Pubblicato su Il Venerdì de La Repubblica, 16 Novembre 2007

Cè una domanda che tormenta i potenti di Washington mentre il Pakistan sprofonda nel caos: ce la farà l’esercito di Musharraf a non perdere il controllo dell’arsenale nucleare? Lo scenario è da Armageddon. L’idea che anche una sola atomica possa finire nelle mani dei fondamentalisti è terrore puro. Bush agita lo spettro della Terza guerra mondiale se l’Iran si doterà della bomba (ad oggi non ne ha neppure una), le sparate di Ahmadinejad sulle 3000 centrifughe fanno scoppiare il solito parapiglia, e le 60 atomiche del Pakistan, allora? Di certo, la corte dei miracoli che ruota intorno alla bomba pakistana è da brivido: l’esercito, l’intelligence militare, piena zeppa di simpatizzanti dei Talibani, personaggi inquietanti, tipo Sultan Bashir-ud-Din Mahmood.
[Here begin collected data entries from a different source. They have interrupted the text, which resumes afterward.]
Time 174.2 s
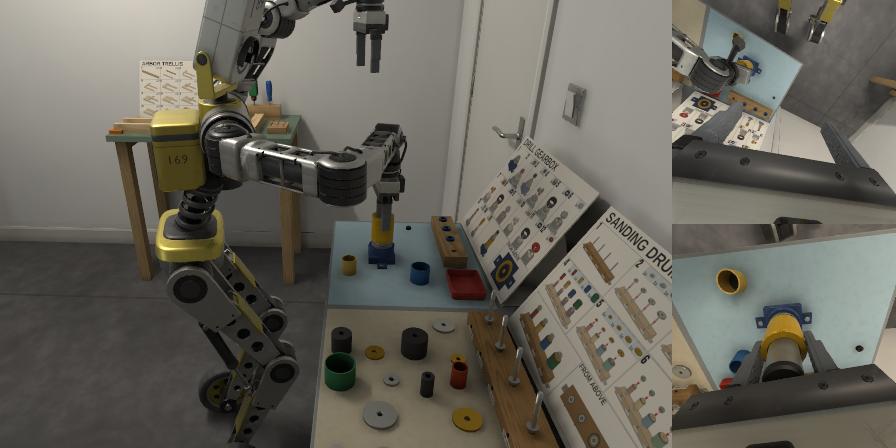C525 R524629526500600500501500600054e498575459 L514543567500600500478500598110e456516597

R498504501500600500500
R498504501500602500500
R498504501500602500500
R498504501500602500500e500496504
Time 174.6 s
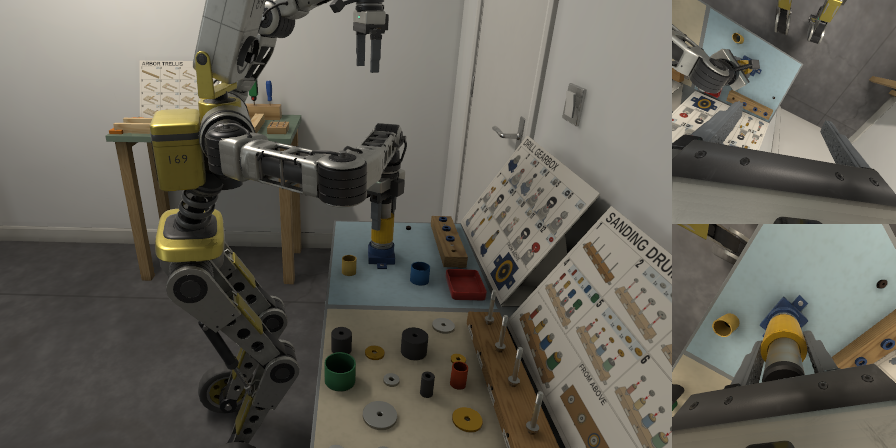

E infine lui: Abdul Qader Khan, il custode di verità indicibili. C’è un personaggio che conosce i segreti dell’atomica del Pakistan: Richard Barlow. Negli anni ’80 era un giovane e brillante analista CIA. La sua carriera prometteva il meglio. Vent’anni dopo, è un 52enne che ha perso tutto. Ha accettato di raccontare la sua storia al Venerdì.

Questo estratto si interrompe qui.